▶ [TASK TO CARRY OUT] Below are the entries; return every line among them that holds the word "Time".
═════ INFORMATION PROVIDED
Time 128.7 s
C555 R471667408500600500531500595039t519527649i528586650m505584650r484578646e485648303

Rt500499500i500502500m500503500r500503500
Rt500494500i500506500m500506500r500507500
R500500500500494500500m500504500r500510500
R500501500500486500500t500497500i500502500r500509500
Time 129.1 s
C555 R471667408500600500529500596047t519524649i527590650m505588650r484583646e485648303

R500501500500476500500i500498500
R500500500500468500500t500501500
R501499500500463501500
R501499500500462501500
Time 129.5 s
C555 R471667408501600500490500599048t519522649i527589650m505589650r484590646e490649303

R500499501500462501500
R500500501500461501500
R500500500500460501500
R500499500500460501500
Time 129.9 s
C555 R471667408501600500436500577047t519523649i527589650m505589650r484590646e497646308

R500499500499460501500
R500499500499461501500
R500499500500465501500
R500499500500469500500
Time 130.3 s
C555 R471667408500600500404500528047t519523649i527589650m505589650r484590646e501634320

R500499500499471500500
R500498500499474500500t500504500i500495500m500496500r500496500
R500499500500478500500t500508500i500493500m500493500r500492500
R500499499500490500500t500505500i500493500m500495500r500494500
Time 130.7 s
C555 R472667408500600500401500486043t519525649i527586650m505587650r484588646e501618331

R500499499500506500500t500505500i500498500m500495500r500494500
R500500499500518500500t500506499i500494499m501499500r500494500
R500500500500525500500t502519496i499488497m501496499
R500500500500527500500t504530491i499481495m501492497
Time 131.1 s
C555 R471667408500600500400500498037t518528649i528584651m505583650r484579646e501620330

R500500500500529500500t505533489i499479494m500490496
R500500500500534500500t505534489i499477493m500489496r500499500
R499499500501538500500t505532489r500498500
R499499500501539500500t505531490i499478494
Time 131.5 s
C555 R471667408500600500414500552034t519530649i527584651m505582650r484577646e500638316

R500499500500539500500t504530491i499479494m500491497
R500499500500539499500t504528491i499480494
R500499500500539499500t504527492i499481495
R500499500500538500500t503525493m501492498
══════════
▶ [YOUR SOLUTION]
Time 128.7 s
Time 129.1 s
Time 129.5 s
Time 129.9 s
Time 130.3 s
Time 130.7 s
Time 131.1 s
Time 131.5 s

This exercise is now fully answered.